The percentage of men who are currently employed has remained at 87 percent since 2000.
“Women aged 15-49 who worked in the 12 months before the survey are primarily employed in agriculture (37 percent) and sales and services (34 percent). Men are most commonly employed in agriculture (55 percent), unskilled manual labour (13 percent), and sales and services (12 percent),” reads the report.
Among women employed in the 12 months preceding the survey, 60 percent of those engaged in non-agricultural work are paid in cash only, 46 percent are self-employed, and 70 percent work year-round. In contrast, among women employed in agricultural work, 81 percent are not paid, 63 percent are employed by a family member, and 59 percent work on a seasonal basis.
Fifty-six percent of women and 46 percent of men are not paid for their work, according to the report.
Only 36 percent of women in Ethiopia have a bank account they use, 49 percent own a mobile phone, and just 12 percent used a mobile phone for financial transactions in the 12 months prior to the survey.

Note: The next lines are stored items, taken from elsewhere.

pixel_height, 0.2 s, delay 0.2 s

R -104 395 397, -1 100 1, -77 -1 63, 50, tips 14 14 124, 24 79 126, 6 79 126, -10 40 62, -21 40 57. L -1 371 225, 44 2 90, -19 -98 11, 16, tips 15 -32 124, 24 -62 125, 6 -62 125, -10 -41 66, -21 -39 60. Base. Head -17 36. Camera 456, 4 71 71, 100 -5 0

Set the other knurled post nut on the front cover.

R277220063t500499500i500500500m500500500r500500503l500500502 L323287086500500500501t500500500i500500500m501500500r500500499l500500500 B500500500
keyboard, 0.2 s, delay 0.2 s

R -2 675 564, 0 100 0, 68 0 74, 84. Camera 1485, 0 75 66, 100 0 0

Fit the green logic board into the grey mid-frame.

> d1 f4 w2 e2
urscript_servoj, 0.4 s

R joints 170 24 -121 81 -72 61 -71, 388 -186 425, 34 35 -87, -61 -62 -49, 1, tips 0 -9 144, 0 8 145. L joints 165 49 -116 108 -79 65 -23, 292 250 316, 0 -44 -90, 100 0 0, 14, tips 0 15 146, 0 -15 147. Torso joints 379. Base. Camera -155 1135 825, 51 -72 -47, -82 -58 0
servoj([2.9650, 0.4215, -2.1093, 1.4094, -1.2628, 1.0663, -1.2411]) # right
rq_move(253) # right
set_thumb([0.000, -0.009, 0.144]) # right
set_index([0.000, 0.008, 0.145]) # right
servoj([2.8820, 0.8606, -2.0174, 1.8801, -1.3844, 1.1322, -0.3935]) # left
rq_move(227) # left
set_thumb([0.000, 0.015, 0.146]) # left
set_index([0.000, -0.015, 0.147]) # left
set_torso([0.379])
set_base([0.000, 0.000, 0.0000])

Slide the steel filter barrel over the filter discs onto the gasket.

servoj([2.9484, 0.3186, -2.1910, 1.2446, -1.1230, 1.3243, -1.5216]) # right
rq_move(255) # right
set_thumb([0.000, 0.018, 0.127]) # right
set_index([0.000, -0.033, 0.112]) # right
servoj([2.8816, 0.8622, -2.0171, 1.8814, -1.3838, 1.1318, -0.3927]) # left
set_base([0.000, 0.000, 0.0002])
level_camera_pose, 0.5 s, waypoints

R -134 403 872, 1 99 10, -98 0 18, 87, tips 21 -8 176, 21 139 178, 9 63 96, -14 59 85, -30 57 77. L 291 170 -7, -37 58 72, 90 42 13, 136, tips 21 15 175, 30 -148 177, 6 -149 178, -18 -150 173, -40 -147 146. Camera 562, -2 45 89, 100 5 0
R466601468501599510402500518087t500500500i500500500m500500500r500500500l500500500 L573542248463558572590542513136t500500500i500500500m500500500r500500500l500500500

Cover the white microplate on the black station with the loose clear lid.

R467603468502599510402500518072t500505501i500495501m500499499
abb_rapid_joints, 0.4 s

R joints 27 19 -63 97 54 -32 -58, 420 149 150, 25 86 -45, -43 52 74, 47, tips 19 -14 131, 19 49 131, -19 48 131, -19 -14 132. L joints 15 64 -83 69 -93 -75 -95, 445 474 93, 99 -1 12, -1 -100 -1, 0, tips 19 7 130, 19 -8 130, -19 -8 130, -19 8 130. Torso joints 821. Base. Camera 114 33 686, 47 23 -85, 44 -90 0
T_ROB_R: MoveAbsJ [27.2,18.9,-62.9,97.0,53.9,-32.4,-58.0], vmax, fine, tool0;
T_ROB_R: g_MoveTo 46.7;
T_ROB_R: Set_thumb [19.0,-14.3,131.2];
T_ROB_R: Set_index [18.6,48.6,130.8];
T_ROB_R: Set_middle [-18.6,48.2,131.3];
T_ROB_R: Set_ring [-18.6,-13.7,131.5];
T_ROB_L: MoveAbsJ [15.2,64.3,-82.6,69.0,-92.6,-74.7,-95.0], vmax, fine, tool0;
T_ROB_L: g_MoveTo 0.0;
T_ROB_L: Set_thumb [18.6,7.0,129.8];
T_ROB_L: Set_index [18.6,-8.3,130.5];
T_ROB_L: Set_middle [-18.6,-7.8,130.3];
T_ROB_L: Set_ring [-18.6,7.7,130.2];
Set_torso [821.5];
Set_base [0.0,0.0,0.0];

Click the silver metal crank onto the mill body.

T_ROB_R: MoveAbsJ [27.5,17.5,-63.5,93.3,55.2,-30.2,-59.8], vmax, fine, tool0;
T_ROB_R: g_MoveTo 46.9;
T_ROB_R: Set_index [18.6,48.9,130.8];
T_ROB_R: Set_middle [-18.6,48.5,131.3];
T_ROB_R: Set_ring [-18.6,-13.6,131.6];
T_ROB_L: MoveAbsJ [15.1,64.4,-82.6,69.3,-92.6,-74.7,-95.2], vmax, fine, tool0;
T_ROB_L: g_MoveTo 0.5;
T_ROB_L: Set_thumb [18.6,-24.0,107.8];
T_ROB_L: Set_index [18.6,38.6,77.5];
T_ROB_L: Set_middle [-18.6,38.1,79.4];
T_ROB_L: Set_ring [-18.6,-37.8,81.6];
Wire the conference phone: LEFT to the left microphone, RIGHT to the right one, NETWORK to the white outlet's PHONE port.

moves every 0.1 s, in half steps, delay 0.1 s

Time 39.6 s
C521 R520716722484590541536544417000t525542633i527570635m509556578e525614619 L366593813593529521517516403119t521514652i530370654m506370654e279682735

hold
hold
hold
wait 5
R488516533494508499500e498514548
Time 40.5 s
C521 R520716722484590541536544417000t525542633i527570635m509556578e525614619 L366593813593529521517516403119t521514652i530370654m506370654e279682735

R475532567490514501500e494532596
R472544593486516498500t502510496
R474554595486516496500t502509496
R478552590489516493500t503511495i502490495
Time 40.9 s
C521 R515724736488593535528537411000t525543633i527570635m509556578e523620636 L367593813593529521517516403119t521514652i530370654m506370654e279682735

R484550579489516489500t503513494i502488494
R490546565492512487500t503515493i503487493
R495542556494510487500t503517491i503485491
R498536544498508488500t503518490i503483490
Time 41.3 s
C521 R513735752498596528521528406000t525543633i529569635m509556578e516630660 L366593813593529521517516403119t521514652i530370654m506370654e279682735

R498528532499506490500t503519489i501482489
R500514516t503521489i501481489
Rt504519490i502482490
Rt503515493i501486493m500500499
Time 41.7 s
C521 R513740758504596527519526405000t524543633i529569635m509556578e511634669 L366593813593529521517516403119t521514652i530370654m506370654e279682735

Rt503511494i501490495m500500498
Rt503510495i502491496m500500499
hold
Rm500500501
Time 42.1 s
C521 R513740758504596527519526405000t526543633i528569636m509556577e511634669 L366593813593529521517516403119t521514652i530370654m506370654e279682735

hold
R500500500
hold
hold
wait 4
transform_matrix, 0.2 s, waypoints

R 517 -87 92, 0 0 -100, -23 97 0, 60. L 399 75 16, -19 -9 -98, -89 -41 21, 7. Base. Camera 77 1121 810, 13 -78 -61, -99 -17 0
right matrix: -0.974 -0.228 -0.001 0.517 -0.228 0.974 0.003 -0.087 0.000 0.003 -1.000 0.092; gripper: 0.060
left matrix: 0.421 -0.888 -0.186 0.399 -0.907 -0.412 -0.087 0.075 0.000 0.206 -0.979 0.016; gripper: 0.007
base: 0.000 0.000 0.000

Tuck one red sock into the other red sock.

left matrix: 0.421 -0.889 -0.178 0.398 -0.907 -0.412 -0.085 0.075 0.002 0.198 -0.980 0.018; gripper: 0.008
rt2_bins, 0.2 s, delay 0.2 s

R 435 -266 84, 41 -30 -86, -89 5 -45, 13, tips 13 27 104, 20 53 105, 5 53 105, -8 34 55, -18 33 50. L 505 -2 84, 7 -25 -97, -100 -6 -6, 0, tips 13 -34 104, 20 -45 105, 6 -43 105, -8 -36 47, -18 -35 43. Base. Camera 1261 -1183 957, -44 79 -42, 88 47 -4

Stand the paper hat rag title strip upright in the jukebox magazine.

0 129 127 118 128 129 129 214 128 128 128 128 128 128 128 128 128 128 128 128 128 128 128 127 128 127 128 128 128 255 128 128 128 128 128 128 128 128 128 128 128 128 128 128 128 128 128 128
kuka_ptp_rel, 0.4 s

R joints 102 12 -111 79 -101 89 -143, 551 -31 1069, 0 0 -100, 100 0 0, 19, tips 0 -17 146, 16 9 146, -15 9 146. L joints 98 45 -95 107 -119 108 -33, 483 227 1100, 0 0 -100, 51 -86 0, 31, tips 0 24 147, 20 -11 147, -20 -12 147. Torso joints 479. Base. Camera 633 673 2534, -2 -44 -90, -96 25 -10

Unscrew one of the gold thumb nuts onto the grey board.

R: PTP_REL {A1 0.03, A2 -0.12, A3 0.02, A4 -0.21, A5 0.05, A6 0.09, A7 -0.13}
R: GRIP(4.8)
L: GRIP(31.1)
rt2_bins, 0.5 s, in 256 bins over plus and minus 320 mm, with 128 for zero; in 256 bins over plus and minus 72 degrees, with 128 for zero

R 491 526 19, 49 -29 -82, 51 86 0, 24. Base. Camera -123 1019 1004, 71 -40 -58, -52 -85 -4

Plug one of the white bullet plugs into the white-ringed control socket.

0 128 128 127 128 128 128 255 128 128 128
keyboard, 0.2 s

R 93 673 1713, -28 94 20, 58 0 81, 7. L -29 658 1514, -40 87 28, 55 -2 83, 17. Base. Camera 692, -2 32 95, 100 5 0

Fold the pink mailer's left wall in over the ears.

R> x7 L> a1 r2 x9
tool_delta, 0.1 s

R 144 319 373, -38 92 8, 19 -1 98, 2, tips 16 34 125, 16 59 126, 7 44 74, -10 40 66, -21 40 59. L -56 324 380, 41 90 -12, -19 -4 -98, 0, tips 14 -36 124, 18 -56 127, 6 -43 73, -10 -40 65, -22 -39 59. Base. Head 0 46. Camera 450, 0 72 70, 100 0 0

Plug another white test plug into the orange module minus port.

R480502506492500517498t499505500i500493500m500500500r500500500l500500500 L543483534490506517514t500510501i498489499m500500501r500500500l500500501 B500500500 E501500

Among the survey’s other eyecatching findings are the high rates of death and injuries due to non-traffic accidents. In Tigray, these accidents claim the lives of 704 per 100,000 population, followed by Gambella (467 per 100,000 population).
“The majority of deaths or injuries…that were not due to road traffic accidents were accidental (60 percent), followed by those due to conflict (13 percent). Twelve percent of deaths or injuries were due to violence/assault and eight percent to natural disasters,” reads the report.
Meanwhile, the number of deaths due to road traffic injuries is eight per 100,000 population, with males more than six times more likely to be involved in a fatal traffic accident. Motorcycle accidents are the most common road traffic accidents, accounting for more than half of those killed or injured in the 12 months preceding the survey.
“Ethiopia faces a major road safety crisis driven by rapid urbanisation, increased vehicles, and weak infrastructure, with reported traffic fatalities (mostly among pedestrians) ranging from 3,000 to 3,600 annually (although numbers are likely higher as a result of underreporting),” reads the report.